British Columbia’s transport minister made an official plea to her federal counterpart Wednesday to quickly make airlines provide more details on travellers to aid contact tracing efforts that could help slow the spread of the novel coronavirus.
Concerns about the level of detail airlines provide have been greatest in B.C., where the provincial health officer has lamented a lack of movement from federal officials.
In a letter to Transport Minister Marc Garneau, the B.C. government noted the information the province has received from airlines is “not necessarily complete and is sometimes unusable.”
B.C. Transport Minister Claire Trevena said the data often includes the names of travel agencies that booked flights, a frequent flyer number, or the person who booked the ticket but not necessarily the name and contact information of the person who actually flew on the plane.
She urged the government to “ensure the data gathered is usable and traces back to the individual traveller directly,” rather than simply listing flights with a positive COVID-19 case.
“We have come so far together as a country with much success to curb the spread of COVID-19,” reads the letter. A copy was provided to The Canadian Press.
“As we restart our economy, however, we want to ensure all passengers and communities remain safe and that nobody is put at risk due to any oversight.”
Garneau and Trevena spoke on Wednesday afternoon, his spokeswoman said. Livia Belcea said in an email that Garneau committed to create a way for airlines to share passenger data to trace “individuals who may have been exposed to COVID 19 while on a domestic flight.”
The Public Health Agency of Canada already requires airlines to provide information on travellers arriving on international flights, who are subject to strict quarantine rules, but it’s domestic flights where issues have arisen.

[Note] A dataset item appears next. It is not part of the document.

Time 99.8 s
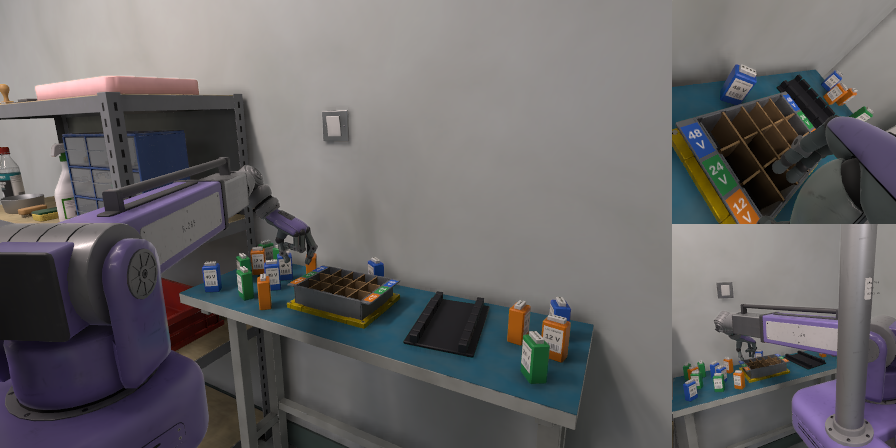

The divide in talks between Ottawa and the airlines appears to fall along whether phone numbers or email addresses are enough, or if residential addresses, for instance, should also be part of any handover.
Mike McNaney, president of the National Airlines Council of Canada, said in a statement that flight information is provided when requested, “per established procedures for communicable diseases” and usually in less than 24 hours.
“Our members are fully committed to protecting public safety,” the statement said.
Public health officials tried to trace contacts for every person early on in the pandemic, but those efforts slowed as people were ordered to stay home or quarantine, and as travel dropped.
Dr. Theresa Tam, Canada’s chief public health officer, said Tuesday there could be improvements to the data that airlines provide, noting flight manifests lack all sorts of details that make it difficult to reach people in certain seats.
Tam also said there hasn’t been a confirmed case of in-flight transmission.
“Very few of our cases actually come from travellers at the moment,” she said. “But now that our case numbers have gone down, there’s been more interest in why don’t we follow some of these planes and see if there’s been any contact at all that’s been exposed or transmitted.”
The federal health agency she leads referred further questions to Transport Canada, which had previously referred questions to the health agency.
Air operators have to record the names of everyone on board an aircraft, but there is no federal requirement that they submit passenger manifests to Transport Canada, said Belcea.
NDP transport critic Niki Ashton said the federal government needs to take a harder line on carriers to provide the necessary information for contact tracing.
“Airlines should be making sure that accurate information is being shared as soon as possible and it shouldn’t be up to them to pick and choose how they do it,” she said. “It should be the federal government mandating them.”